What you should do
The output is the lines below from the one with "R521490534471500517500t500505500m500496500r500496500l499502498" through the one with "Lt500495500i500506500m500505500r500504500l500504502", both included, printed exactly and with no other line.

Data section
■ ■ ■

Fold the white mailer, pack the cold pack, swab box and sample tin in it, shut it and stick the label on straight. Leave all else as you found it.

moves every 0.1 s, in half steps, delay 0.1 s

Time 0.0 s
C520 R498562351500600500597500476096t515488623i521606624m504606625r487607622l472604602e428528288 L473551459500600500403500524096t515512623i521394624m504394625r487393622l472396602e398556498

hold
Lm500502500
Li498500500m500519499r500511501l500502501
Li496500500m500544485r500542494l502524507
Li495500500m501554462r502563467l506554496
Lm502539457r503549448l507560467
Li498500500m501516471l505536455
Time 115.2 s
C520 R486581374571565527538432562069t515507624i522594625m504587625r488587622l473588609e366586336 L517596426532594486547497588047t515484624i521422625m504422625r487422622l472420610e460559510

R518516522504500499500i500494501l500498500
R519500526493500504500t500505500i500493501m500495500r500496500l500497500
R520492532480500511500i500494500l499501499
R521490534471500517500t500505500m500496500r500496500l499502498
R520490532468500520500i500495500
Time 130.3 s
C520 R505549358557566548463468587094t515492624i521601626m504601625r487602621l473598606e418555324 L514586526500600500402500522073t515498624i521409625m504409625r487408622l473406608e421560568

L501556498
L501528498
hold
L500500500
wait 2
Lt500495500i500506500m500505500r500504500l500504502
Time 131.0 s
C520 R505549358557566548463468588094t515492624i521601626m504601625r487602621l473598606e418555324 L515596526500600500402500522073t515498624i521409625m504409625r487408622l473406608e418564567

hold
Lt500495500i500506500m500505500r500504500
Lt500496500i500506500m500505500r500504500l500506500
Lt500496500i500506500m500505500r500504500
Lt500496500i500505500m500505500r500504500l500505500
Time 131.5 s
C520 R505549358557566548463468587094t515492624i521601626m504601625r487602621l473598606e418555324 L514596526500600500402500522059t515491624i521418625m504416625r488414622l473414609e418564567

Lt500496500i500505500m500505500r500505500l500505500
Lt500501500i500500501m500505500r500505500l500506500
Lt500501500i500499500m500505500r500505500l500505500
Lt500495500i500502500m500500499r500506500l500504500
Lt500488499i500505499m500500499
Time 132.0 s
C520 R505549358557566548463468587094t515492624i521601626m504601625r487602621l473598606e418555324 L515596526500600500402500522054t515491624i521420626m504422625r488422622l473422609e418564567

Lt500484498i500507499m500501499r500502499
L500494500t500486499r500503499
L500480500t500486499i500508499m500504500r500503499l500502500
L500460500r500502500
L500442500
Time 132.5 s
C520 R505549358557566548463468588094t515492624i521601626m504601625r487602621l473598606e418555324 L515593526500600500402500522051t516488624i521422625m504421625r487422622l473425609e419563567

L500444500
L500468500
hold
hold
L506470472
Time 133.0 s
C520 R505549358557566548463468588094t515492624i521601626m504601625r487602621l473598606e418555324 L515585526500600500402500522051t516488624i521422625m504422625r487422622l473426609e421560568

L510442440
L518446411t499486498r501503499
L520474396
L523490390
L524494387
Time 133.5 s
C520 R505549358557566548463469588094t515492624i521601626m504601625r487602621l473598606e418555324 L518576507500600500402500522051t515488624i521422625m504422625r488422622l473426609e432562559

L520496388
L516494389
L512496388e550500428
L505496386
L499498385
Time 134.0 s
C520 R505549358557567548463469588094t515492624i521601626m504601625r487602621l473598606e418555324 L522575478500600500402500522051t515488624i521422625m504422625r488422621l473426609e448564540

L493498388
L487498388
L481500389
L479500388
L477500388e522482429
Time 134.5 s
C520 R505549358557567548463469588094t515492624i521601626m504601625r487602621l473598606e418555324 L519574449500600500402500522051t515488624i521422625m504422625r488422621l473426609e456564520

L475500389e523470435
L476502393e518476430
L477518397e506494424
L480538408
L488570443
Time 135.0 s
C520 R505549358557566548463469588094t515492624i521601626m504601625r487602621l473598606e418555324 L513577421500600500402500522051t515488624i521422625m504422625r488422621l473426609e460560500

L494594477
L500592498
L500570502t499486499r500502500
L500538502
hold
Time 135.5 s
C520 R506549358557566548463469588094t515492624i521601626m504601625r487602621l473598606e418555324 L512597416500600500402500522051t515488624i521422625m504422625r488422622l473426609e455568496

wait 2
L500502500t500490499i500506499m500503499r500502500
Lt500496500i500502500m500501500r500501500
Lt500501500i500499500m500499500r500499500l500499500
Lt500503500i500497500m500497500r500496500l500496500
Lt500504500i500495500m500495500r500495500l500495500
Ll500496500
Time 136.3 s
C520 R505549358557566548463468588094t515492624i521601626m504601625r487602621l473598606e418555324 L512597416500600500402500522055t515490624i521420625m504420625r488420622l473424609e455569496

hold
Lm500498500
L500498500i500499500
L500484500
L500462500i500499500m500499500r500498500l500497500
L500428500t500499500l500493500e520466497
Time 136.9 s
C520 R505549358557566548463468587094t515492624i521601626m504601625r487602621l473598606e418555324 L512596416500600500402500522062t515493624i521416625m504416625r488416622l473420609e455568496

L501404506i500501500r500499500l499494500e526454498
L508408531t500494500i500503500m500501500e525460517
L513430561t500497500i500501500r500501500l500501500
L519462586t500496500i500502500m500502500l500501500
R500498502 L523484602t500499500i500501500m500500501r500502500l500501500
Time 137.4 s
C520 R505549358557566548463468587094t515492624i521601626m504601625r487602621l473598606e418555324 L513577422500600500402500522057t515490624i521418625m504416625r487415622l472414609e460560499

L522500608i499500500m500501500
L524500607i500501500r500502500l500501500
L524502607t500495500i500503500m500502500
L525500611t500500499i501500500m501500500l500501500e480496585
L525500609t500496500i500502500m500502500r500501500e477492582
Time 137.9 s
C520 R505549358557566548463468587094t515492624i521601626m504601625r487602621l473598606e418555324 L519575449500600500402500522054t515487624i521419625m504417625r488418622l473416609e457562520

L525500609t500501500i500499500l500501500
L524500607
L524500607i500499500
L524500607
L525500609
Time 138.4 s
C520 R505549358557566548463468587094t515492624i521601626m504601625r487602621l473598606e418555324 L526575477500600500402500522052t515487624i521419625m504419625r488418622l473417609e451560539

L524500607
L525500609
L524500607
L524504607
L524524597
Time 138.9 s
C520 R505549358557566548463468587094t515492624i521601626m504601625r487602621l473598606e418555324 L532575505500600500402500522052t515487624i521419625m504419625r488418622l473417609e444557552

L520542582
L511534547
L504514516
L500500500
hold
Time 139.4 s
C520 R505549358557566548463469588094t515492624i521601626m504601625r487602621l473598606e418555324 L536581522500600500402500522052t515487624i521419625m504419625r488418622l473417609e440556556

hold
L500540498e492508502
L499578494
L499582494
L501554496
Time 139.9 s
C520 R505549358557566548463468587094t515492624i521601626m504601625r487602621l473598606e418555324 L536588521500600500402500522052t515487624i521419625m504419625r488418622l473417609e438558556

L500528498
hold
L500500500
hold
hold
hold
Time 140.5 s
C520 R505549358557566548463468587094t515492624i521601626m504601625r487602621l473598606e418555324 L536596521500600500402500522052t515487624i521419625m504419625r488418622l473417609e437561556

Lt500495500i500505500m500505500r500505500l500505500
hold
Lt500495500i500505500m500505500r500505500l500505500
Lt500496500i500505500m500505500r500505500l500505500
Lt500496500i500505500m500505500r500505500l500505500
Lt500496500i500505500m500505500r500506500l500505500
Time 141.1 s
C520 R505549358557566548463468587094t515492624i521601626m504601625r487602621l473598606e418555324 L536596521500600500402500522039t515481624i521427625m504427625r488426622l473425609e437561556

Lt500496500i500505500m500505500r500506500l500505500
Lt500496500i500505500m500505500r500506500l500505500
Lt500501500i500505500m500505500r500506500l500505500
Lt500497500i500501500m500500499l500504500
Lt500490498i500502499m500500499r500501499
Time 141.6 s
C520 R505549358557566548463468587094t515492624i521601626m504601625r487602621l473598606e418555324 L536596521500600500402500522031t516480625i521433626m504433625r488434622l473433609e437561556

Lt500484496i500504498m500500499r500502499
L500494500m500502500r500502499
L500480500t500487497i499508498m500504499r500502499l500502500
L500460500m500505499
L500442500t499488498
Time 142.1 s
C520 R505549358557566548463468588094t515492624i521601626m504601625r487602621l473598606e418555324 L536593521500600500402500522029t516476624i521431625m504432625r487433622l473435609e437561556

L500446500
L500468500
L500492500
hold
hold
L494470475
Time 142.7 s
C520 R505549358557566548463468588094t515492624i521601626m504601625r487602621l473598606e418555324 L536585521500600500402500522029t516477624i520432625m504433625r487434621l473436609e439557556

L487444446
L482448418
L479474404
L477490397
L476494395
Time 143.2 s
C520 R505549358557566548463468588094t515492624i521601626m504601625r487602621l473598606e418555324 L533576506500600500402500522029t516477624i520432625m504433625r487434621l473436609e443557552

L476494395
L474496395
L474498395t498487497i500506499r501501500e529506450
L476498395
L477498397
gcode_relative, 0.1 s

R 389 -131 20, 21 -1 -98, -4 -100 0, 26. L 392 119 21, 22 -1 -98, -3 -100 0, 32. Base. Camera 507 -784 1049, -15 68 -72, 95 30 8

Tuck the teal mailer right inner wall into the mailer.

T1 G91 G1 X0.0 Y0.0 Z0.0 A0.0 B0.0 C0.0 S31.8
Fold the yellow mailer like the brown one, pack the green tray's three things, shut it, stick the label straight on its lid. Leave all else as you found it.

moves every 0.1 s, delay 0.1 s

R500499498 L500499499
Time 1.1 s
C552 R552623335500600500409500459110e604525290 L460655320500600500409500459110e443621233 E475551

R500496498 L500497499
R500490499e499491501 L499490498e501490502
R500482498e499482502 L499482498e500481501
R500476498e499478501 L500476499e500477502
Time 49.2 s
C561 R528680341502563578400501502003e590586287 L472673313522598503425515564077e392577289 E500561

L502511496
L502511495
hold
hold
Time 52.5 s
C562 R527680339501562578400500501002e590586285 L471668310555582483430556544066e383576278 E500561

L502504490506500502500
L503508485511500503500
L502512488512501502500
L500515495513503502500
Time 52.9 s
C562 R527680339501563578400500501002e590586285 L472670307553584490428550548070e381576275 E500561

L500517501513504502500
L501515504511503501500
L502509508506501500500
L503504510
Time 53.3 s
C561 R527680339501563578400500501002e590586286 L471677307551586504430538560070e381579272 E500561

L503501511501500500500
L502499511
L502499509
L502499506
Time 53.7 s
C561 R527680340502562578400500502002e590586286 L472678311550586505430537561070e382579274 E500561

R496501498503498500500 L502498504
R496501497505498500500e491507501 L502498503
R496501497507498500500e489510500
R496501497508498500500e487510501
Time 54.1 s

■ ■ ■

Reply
R521490534471500517500t500505500m500496500r500496500l499502498
R520490532468500520500i500495500
Time 130.3 s
C520 R505549358557566548463468587094t515492624i521601626m504601625r487602621l473598606e418555324 L514586526500600500402500522073t515498624i521409625m504409625r487408622l473406608e421560568

L501556498
L501528498
hold
L500500500
wait 2
Lt500495500i500506500m500505500r500504500l500504502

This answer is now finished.